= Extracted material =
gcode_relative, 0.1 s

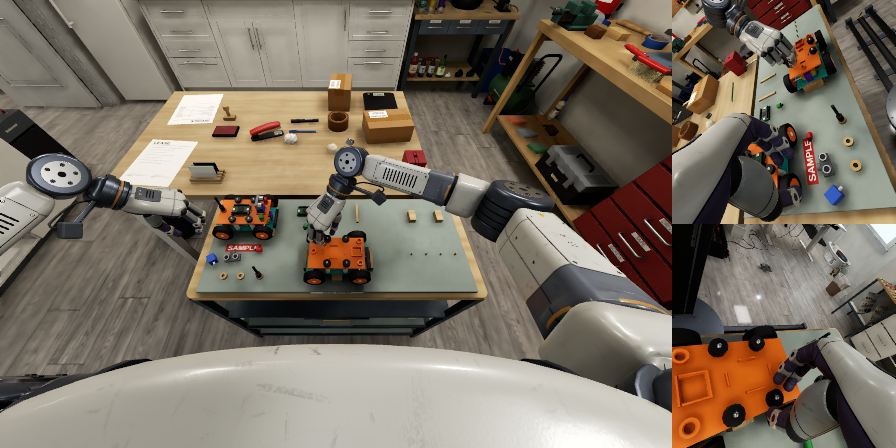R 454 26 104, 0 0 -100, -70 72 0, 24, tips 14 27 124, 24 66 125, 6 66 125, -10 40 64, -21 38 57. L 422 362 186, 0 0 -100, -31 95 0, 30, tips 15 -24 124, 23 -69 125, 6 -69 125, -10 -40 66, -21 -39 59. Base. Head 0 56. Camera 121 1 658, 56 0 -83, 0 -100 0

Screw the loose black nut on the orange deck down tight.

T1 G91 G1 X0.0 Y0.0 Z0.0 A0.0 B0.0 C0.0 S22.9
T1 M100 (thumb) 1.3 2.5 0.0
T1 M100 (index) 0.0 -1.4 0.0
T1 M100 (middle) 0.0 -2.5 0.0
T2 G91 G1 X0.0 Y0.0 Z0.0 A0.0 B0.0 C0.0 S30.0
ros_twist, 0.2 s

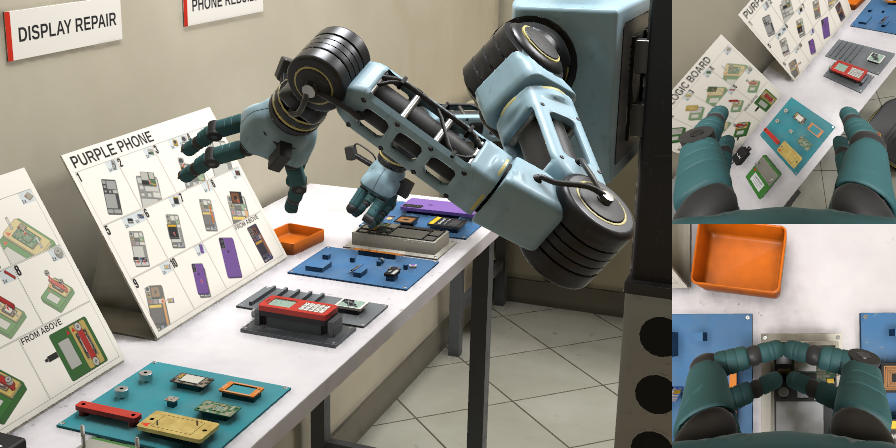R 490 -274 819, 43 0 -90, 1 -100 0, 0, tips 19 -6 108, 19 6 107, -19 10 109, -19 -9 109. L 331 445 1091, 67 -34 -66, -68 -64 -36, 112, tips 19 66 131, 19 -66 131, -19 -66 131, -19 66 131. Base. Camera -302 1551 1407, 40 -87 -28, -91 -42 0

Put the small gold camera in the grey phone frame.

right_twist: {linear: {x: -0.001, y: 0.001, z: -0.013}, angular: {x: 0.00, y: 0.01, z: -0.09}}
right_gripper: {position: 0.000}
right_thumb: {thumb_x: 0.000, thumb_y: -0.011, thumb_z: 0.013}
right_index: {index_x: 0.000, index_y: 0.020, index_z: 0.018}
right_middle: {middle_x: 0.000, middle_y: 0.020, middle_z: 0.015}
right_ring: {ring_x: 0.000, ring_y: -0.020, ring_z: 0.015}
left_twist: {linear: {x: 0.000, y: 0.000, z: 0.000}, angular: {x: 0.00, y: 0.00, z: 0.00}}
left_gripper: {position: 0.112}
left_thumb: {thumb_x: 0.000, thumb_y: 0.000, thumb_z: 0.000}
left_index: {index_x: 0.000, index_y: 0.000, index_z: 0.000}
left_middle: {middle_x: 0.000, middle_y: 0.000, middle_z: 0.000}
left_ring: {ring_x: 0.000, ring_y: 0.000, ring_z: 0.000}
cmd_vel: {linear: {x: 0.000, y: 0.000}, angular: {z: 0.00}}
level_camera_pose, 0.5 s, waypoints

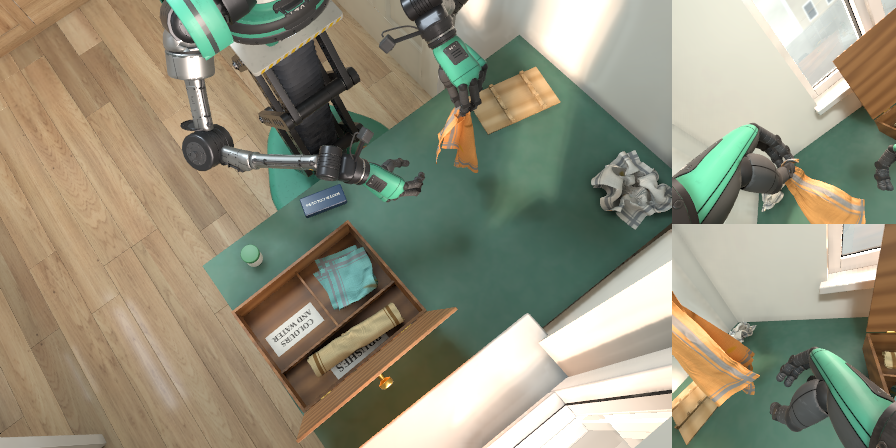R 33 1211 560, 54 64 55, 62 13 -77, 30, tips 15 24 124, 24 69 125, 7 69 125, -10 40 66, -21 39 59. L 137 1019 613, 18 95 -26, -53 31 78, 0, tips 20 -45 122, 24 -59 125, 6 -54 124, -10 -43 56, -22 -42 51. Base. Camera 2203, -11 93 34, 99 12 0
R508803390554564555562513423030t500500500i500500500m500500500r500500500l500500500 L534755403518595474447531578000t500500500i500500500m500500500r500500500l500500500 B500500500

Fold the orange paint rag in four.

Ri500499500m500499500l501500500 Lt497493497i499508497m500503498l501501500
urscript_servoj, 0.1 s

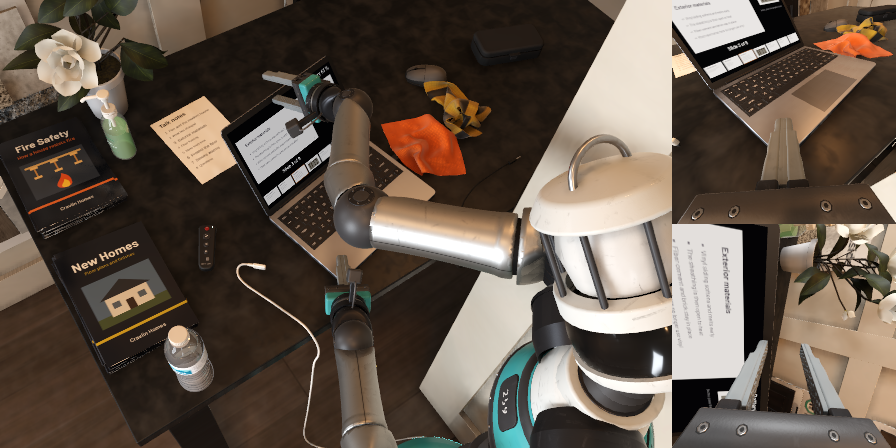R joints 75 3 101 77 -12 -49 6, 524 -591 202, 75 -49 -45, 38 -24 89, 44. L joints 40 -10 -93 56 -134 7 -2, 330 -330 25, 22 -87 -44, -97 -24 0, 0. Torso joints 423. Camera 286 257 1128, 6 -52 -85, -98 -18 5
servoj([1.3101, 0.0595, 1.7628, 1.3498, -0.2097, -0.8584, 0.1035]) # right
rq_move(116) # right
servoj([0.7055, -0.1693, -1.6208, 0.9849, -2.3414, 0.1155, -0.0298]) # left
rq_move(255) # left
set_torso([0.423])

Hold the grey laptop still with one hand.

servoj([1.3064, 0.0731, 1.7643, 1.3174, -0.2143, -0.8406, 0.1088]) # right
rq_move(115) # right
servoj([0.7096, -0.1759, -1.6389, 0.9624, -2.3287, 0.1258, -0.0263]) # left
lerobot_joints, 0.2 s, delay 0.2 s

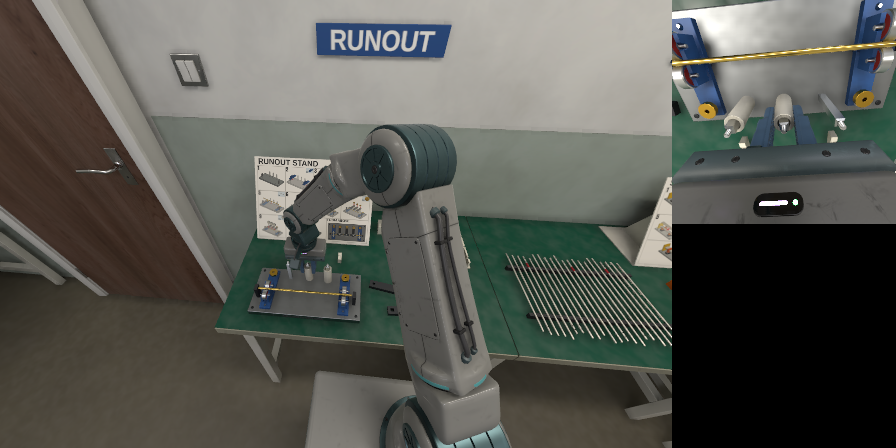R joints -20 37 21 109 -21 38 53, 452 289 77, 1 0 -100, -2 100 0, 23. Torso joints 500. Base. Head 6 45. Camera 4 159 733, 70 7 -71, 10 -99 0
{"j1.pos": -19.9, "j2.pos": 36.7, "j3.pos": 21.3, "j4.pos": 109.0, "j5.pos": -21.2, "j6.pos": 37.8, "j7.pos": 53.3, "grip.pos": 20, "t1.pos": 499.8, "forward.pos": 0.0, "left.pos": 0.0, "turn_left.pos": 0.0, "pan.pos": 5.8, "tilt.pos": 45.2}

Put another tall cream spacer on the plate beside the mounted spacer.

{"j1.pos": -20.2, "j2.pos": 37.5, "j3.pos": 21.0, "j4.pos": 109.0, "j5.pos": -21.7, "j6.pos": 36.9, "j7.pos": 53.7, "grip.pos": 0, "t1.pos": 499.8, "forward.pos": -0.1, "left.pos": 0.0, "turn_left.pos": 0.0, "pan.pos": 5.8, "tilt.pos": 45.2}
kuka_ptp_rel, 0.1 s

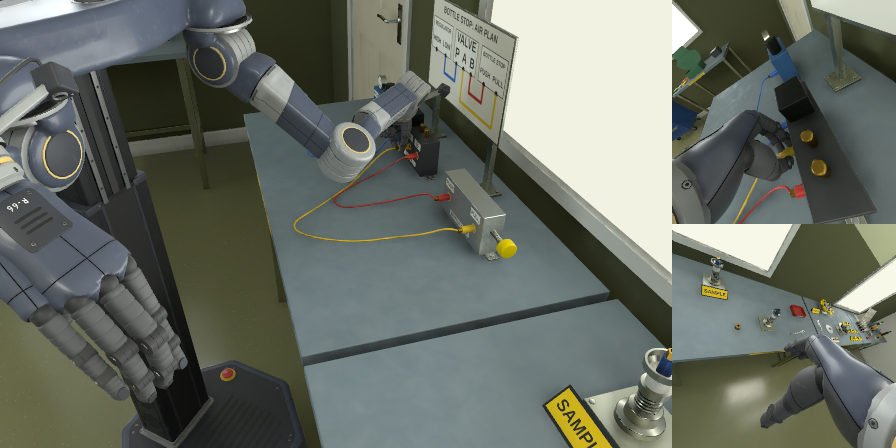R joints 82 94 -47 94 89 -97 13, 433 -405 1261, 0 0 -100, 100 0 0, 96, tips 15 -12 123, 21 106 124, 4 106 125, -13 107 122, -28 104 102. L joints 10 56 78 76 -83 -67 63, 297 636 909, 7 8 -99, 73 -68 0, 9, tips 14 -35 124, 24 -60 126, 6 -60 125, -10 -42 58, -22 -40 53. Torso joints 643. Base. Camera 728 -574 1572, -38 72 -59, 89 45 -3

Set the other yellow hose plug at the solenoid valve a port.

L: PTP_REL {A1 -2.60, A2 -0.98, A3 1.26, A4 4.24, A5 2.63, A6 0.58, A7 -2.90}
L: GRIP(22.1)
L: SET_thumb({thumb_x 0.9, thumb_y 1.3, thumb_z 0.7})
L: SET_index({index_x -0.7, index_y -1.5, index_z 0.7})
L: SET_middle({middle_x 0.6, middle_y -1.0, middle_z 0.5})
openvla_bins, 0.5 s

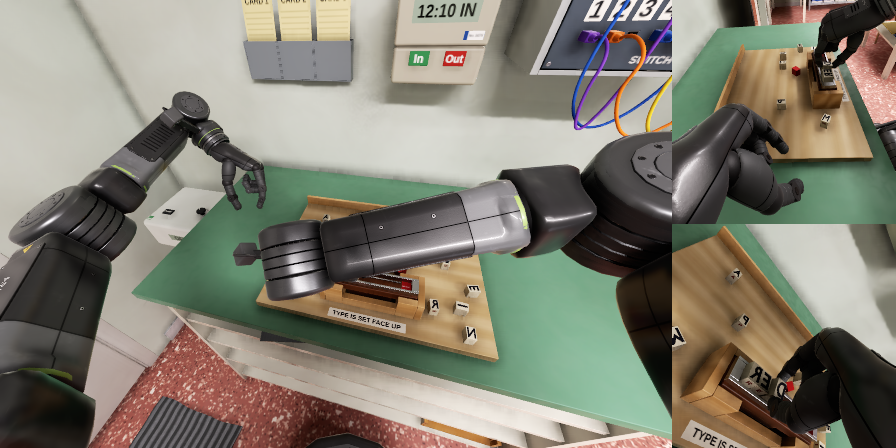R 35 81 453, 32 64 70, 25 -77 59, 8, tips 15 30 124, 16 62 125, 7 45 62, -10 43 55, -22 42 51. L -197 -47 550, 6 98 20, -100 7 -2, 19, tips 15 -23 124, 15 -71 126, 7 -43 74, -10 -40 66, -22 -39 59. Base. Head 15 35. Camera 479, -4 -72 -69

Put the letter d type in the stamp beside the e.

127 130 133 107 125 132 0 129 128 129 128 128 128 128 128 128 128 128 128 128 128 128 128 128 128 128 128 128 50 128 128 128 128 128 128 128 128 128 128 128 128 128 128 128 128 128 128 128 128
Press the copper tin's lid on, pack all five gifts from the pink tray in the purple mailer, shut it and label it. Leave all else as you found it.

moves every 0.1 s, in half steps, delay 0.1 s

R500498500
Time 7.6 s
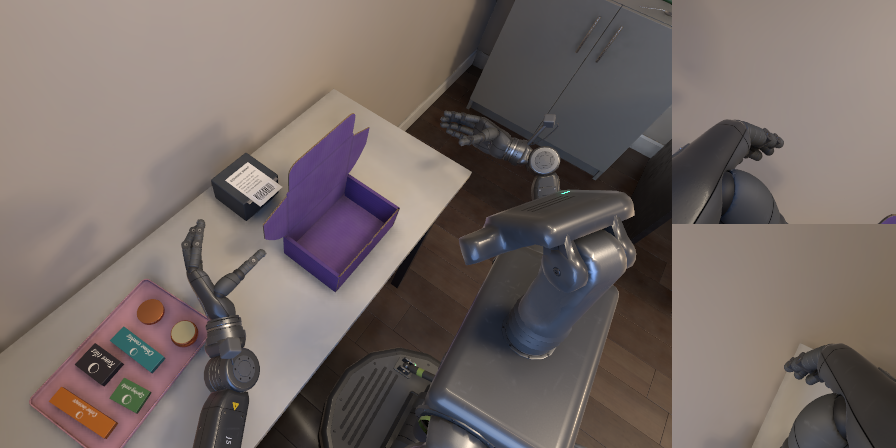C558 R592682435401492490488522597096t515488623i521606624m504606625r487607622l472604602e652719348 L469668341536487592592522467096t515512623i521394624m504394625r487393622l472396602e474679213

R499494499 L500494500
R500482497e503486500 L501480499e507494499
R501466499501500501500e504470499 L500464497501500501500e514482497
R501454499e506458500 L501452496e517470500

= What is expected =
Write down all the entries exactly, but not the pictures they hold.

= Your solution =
gcode_relative, 0.1 s

R 454 26 104, 0 0 -100, -70 72 0, 24, tips 14 27 124, 24 66 125, 6 66 125, -10 40 64, -21 38 57. L 422 362 186, 0 0 -100, -31 95 0, 30, tips 15 -24 124, 23 -69 125, 6 -69 125, -10 -40 66, -21 -39 59. Base. Head 0 56. Camera 121 1 658, 56 0 -83, 0 -100 0

Screw the loose black nut on the orange deck down tight.

T1 G91 G1 X0.0 Y0.0 Z0.0 A0.0 B0.0 C0.0 S22.9
T1 M100 (thumb) 1.3 2.5 0.0
T1 M100 (index) 0.0 -1.4 0.0
T1 M100 (middle) 0.0 -2.5 0.0
T2 G91 G1 X0.0 Y0.0 Z0.0 A0.0 B0.0 C0.0 S30.0
ros_twist, 0.2 s

R 490 -274 819, 43 0 -90, 1 -100 0, 0, tips 19 -6 108, 19 6 107, -19 10 109, -19 -9 109. L 331 445 1091, 67 -34 -66, -68 -64 -36, 112, tips 19 66 131, 19 -66 131, -19 -66 131, -19 66 131. Base. Camera -302 1551 1407, 40 -87 -28, -91 -42 0

Put the small gold camera in the grey phone frame.

right_twist: {linear: {x: -0.001, y: 0.001, z: -0.013}, angular: {x: 0.00, y: 0.01, z: -0.09}}
right_gripper: {position: 0.000}
right_thumb: {thumb_x: 0.000, thumb_y: -0.011, thumb_z: 0.013}
right_index: {index_x: 0.000, index_y: 0.020, index_z: 0.018}
right_middle: {middle_x: 0.000, middle_y: 0.020, middle_z: 0.015}
right_ring: {ring_x: 0.000, ring_y: -0.020, ring_z: 0.015}
left_twist: {linear: {x: 0.000, y: 0.000, z: 0.000}, angular: {x: 0.00, y: 0.00, z: 0.00}}
left_gripper: {position: 0.112}
left_thumb: {thumb_x: 0.000, thumb_y: 0.000, thumb_z: 0.000}
left_index: {index_x: 0.000, index_y: 0.000, index_z: 0.000}
left_middle: {middle_x: 0.000, middle_y: 0.000, middle_z: 0.000}
left_ring: {ring_x: 0.000, ring_y: 0.000, ring_z: 0.000}
cmd_vel: {linear: {x: 0.000, y: 0.000}, angular: {z: 0.00}}
level_camera_pose, 0.5 s, waypoints

R 33 1211 560, 54 64 55, 62 13 -77, 30, tips 15 24 124, 24 69 125, 7 69 125, -10 40 66, -21 39 59. L 137 1019 613, 18 95 -26, -53 31 78, 0, tips 20 -45 122, 24 -59 125, 6 -54 124, -10 -43 56, -22 -42 51. Base. Camera 2203, -11 93 34, 99 12 0
R508803390554564555562513423030t500500500i500500500m500500500r500500500l500500500 L534755403518595474447531578000t500500500i500500500m500500500r500500500l500500500 B500500500

Fold the orange paint rag in four.

Ri500499500m500499500l501500500 Lt497493497i499508497m500503498l501501500
urscript_servoj, 0.1 s

R joints 75 3 101 77 -12 -49 6, 524 -591 202, 75 -49 -45, 38 -24 89, 44. L joints 40 -10 -93 56 -134 7 -2, 330 -330 25, 22 -87 -44, -97 -24 0, 0. Torso joints 423. Camera 286 257 1128, 6 -52 -85, -98 -18 5
servoj([1.3101, 0.0595, 1.7628, 1.3498, -0.2097, -0.8584, 0.1035]) # right
rq_move(116) # right
servoj([0.7055, -0.1693, -1.6208, 0.9849, -2.3414, 0.1155, -0.0298]) # left
rq_move(255) # left
set_torso([0.423])

Hold the grey laptop still with one hand.

servoj([1.3064, 0.0731, 1.7643, 1.3174, -0.2143, -0.8406, 0.1088]) # right
rq_move(115) # right
servoj([0.7096, -0.1759, -1.6389, 0.9624, -2.3287, 0.1258, -0.0263]) # left
lerobot_joints, 0.2 s, delay 0.2 s

R joints -20 37 21 109 -21 38 53, 452 289 77, 1 0 -100, -2 100 0, 23. Torso joints 500. Base. Head 6 45. Camera 4 159 733, 70 7 -71, 10 -99 0
{"j1.pos": -19.9, "j2.pos": 36.7, "j3.pos": 21.3, "j4.pos": 109.0, "j5.pos": -21.2, "j6.pos": 37.8, "j7.pos": 53.3, "grip.pos": 20, "t1.pos": 499.8, "forward.pos": 0.0, "left.pos": 0.0, "turn_left.pos": 0.0, "pan.pos": 5.8, "tilt.pos": 45.2}

Put another tall cream spacer on the plate beside the mounted spacer.

{"j1.pos": -20.2, "j2.pos": 37.5, "j3.pos": 21.0, "j4.pos": 109.0, "j5.pos": -21.7, "j6.pos": 36.9, "j7.pos": 53.7, "grip.pos": 0, "t1.pos": 499.8, "forward.pos": -0.1, "left.pos": 0.0, "turn_left.pos": 0.0, "pan.pos": 5.8, "tilt.pos": 45.2}
kuka_ptp_rel, 0.1 s

R joints 82 94 -47 94 89 -97 13, 433 -405 1261, 0 0 -100, 100 0 0, 96, tips 15 -12 123, 21 106 124, 4 106 125, -13 107 122, -28 104 102. L joints 10 56 78 76 -83 -67 63, 297 636 909, 7 8 -99, 73 -68 0, 9, tips 14 -35 124, 24 -60 126, 6 -60 125, -10 -42 58, -22 -40 53. Torso joints 643. Base. Camera 728 -574 1572, -38 72 -59, 89 45 -3

Set the other yellow hose plug at the solenoid valve a port.

L: PTP_REL {A1 -2.60, A2 -0.98, A3 1.26, A4 4.24, A5 2.63, A6 0.58, A7 -2.90}
L: GRIP(22.1)
L: SET_thumb({thumb_x 0.9, thumb_y 1.3, thumb_z 0.7})
L: SET_index({index_x -0.7, index_y -1.5, index_z 0.7})
L: SET_middle({middle_x 0.6, middle_y -1.0, middle_z 0.5})
openvla_bins, 0.5 s

R 35 81 453, 32 64 70, 25 -77 59, 8, tips 15 30 124, 16 62 125, 7 45 62, -10 43 55, -22 42 51. L -197 -47 550, 6 98 20, -100 7 -2, 19, tips 15 -23 124, 15 -71 126, 7 -43 74, -10 -40 66, -22 -39 59. Base. Head 15 35. Camera 479, -4 -72 -69

Put the letter d type in the stamp beside the e.

127 130 133 107 125 132 0 129 128 129 128 128 128 128 128 128 128 128 128 128 128 128 128 128 128 128 128 128 50 128 128 128 128 128 128 128 128 128 128 128 128 128 128 128 128 128 128 128 128
Press the copper tin's lid on, pack all five gifts from the pink tray in the purple mailer, shut it and label it. Leave all else as you found it.

moves every 0.1 s, in half steps, delay 0.1 s

R500498500
Time 7.6 s
C558 R592682435401492490488522597096t515488623i521606624m504606625r487607622l472604602e652719348 L469668341536487592592522467096t515512623i521394624m504394625r487393622l472396602e474679213

R499494499 L500494500
R500482497e503486500 L501480499e507494499
R501466499501500501500e504470499 L500464497501500501500e514482497
R501454499e506458500 L501452496e517470500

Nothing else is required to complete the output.